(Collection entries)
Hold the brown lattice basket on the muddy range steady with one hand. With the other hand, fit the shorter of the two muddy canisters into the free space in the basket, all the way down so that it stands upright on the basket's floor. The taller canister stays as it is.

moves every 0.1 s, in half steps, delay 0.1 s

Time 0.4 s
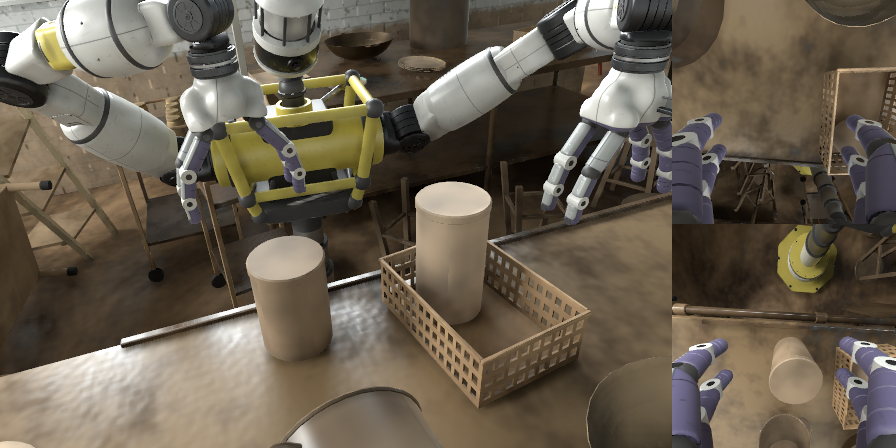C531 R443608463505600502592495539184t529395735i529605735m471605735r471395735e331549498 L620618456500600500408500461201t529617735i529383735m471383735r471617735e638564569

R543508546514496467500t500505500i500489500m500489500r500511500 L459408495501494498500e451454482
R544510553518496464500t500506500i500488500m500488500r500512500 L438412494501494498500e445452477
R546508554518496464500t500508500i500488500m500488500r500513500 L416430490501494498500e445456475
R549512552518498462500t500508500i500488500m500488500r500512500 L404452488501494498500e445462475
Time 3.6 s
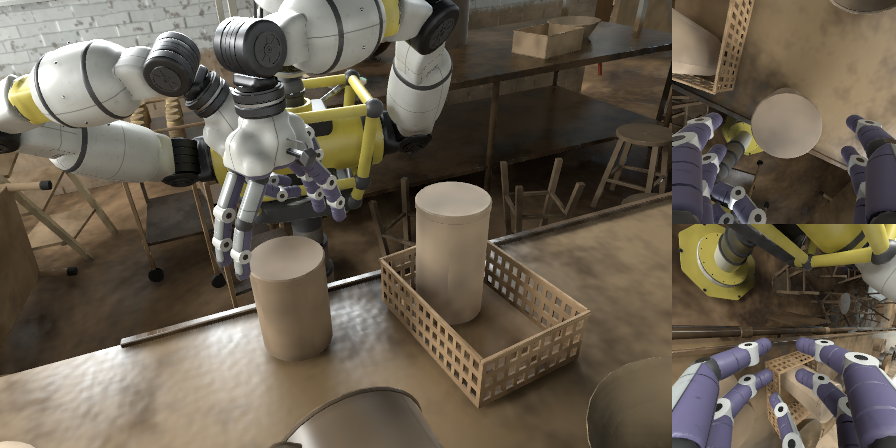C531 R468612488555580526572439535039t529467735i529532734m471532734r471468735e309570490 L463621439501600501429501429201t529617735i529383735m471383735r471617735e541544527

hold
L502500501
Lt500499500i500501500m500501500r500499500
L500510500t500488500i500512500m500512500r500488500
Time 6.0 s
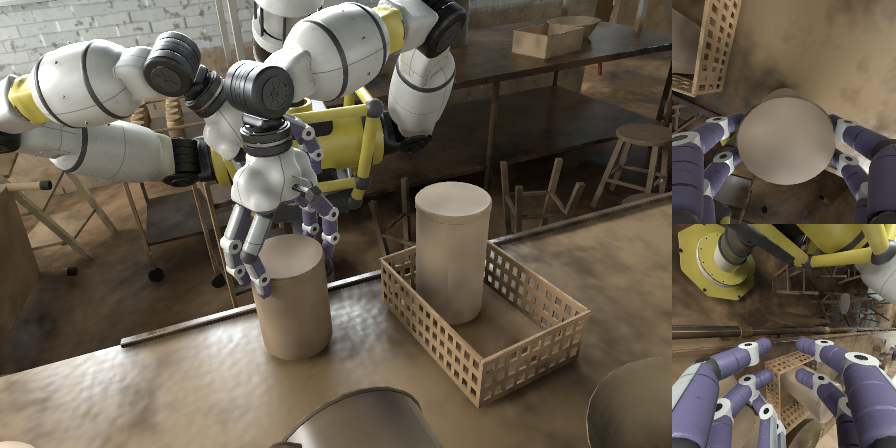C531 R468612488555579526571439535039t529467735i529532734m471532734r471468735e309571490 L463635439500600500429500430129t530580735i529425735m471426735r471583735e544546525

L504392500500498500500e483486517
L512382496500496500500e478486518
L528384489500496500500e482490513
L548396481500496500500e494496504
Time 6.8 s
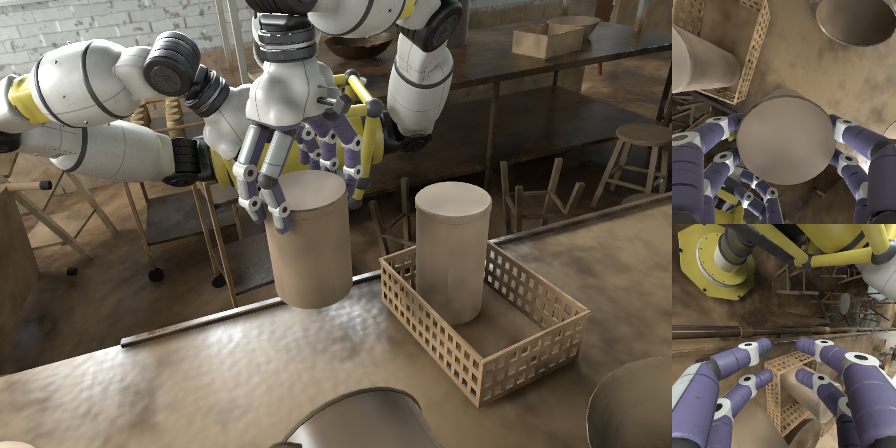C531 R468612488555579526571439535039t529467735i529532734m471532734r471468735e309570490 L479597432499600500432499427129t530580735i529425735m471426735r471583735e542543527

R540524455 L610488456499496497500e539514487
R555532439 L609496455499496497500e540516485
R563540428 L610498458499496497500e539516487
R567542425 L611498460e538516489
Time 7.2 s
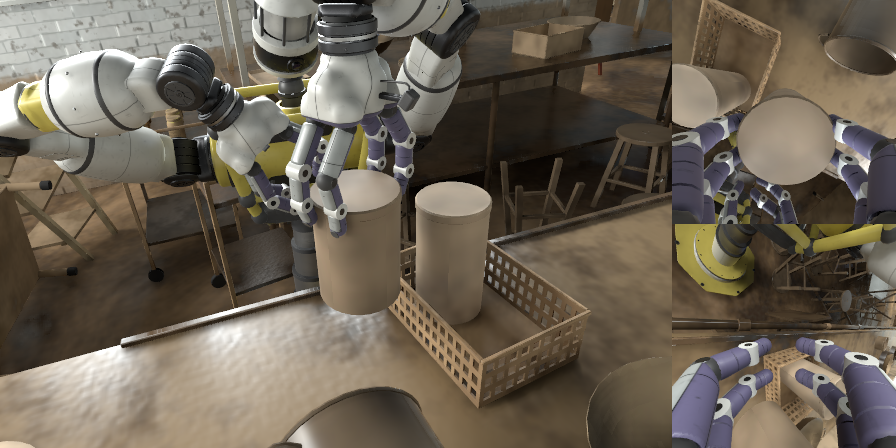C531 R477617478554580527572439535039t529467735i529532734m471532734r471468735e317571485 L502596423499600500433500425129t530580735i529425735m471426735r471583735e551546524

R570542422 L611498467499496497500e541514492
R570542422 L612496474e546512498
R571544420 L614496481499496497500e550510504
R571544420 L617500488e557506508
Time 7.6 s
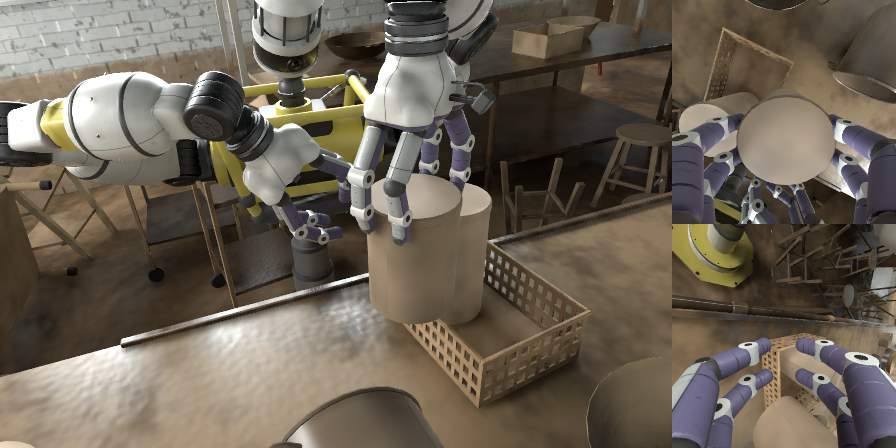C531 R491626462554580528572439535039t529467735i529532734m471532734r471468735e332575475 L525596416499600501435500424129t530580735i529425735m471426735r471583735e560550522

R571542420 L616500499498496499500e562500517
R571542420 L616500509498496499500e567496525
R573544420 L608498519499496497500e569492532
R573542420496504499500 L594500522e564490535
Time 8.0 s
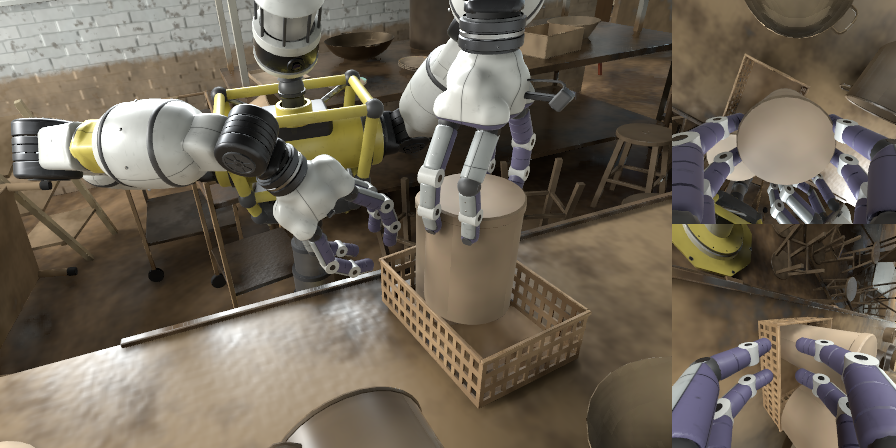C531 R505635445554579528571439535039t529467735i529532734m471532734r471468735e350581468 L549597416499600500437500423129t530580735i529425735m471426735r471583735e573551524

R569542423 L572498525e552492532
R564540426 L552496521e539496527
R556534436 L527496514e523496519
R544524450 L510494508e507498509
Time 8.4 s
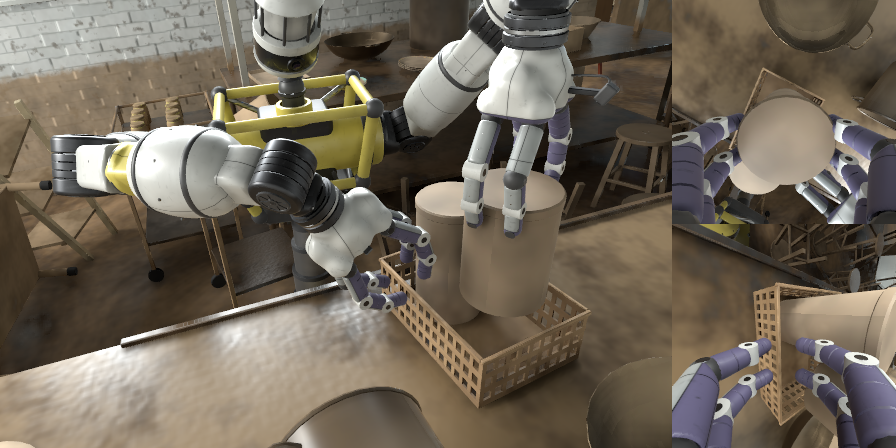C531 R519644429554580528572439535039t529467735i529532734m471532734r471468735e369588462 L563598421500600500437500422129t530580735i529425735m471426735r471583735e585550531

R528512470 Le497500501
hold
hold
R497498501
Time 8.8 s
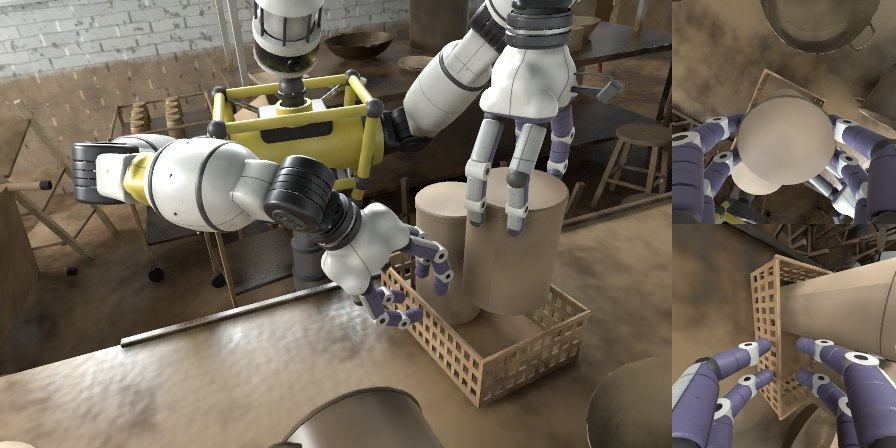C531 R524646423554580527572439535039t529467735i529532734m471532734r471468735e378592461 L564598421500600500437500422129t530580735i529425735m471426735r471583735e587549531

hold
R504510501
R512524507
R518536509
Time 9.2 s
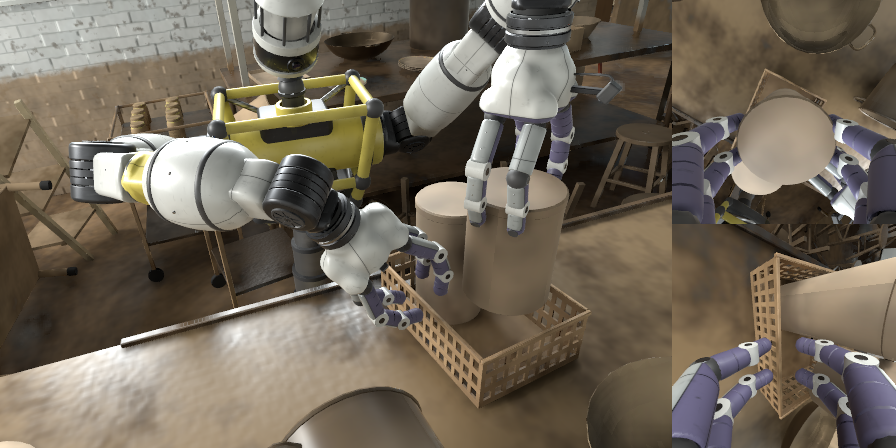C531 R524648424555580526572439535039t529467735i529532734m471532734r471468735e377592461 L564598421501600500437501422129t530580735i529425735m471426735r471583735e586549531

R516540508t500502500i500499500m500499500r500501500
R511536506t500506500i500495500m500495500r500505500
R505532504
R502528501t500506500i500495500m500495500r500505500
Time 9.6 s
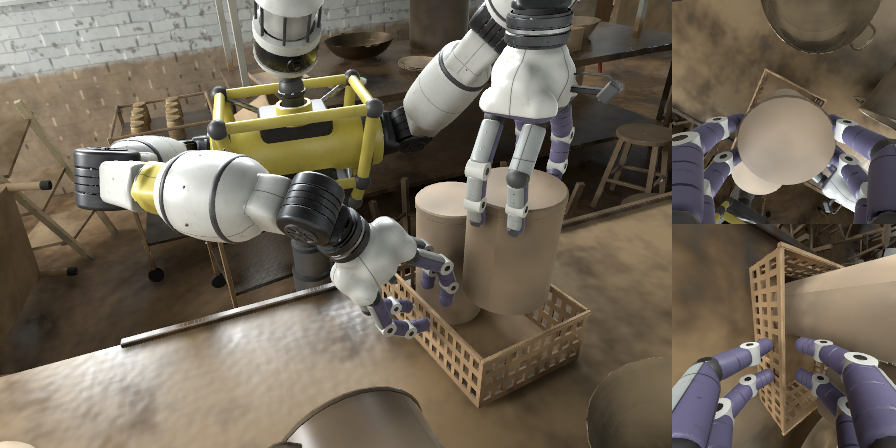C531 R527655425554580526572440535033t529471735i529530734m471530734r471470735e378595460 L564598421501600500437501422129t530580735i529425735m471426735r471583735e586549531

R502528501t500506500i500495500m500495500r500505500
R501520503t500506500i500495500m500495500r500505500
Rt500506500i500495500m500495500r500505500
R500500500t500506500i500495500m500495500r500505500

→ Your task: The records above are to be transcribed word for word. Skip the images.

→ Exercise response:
Hold the brown lattice basket on the muddy range steady with one hand. With the other hand, fit the shorter of the two muddy canisters into the free space in the basket, all the way down so that it stands upright on the basket's floor. The taller canister stays as it is.

moves every 0.1 s, in half steps, delay 0.1 s

Time 0.4 s
C531 R443608463505600502592495539184t529395735i529605735m471605735r471395735e331549498 L620618456500600500408500461201t529617735i529383735m471383735r471617735e638564569

R543508546514496467500t500505500i500489500m500489500r500511500 L459408495501494498500e451454482
R544510553518496464500t500506500i500488500m500488500r500512500 L438412494501494498500e445452477
R546508554518496464500t500508500i500488500m500488500r500513500 L416430490501494498500e445456475
R549512552518498462500t500508500i500488500m500488500r500512500 L404452488501494498500e445462475
Time 3.6 s
C531 R468612488555580526572439535039t529467735i529532734m471532734r471468735e309570490 L463621439501600501429501429201t529617735i529383735m471383735r471617735e541544527

hold
L502500501
Lt500499500i500501500m500501500r500499500
L500510500t500488500i500512500m500512500r500488500
Time 6.0 s
C531 R468612488555579526571439535039t529467735i529532734m471532734r471468735e309571490 L463635439500600500429500430129t530580735i529425735m471426735r471583735e544546525

L504392500500498500500e483486517
L512382496500496500500e478486518
L528384489500496500500e482490513
L548396481500496500500e494496504
Time 6.8 s
C531 R468612488555579526571439535039t529467735i529532734m471532734r471468735e309570490 L479597432499600500432499427129t530580735i529425735m471426735r471583735e542543527

R540524455 L610488456499496497500e539514487
R555532439 L609496455499496497500e540516485
R563540428 L610498458499496497500e539516487
R567542425 L611498460e538516489
Time 7.2 s
C531 R477617478554580527572439535039t529467735i529532734m471532734r471468735e317571485 L502596423499600500433500425129t530580735i529425735m471426735r471583735e551546524

R570542422 L611498467499496497500e541514492
R570542422 L612496474e546512498
R571544420 L614496481499496497500e550510504
R571544420 L617500488e557506508
Time 7.6 s
C531 R491626462554580528572439535039t529467735i529532734m471532734r471468735e332575475 L525596416499600501435500424129t530580735i529425735m471426735r471583735e560550522

R571542420 L616500499498496499500e562500517
R571542420 L616500509498496499500e567496525
R573544420 L608498519499496497500e569492532
R573542420496504499500 L594500522e564490535
Time 8.0 s
C531 R505635445554579528571439535039t529467735i529532734m471532734r471468735e350581468 L549597416499600500437500423129t530580735i529425735m471426735r471583735e573551524

R569542423 L572498525e552492532
R564540426 L552496521e539496527
R556534436 L527496514e523496519
R544524450 L510494508e507498509
Time 8.4 s
C531 R519644429554580528572439535039t529467735i529532734m471532734r471468735e369588462 L563598421500600500437500422129t530580735i529425735m471426735r471583735e585550531

R528512470 Le497500501
hold
hold
R497498501
Time 8.8 s
C531 R524646423554580527572439535039t529467735i529532734m471532734r471468735e378592461 L564598421500600500437500422129t530580735i529425735m471426735r471583735e587549531

hold
R504510501
R512524507
R518536509
Time 9.2 s
C531 R524648424555580526572439535039t529467735i529532734m471532734r471468735e377592461 L564598421501600500437501422129t530580735i529425735m471426735r471583735e586549531

R516540508t500502500i500499500m500499500r500501500
R511536506t500506500i500495500m500495500r500505500
R505532504
R502528501t500506500i500495500m500495500r500505500
Time 9.6 s
C531 R527655425554580526572440535033t529471735i529530734m471530734r471470735e378595460 L564598421501600500437501422129t530580735i529425735m471426735r471583735e586549531

R502528501t500506500i500495500m500495500r500505500
R501520503t500506500i500495500m500495500r500505500
Rt500506500i500495500m500495500r500505500
R500500500t500506500i500495500m500495500r500505500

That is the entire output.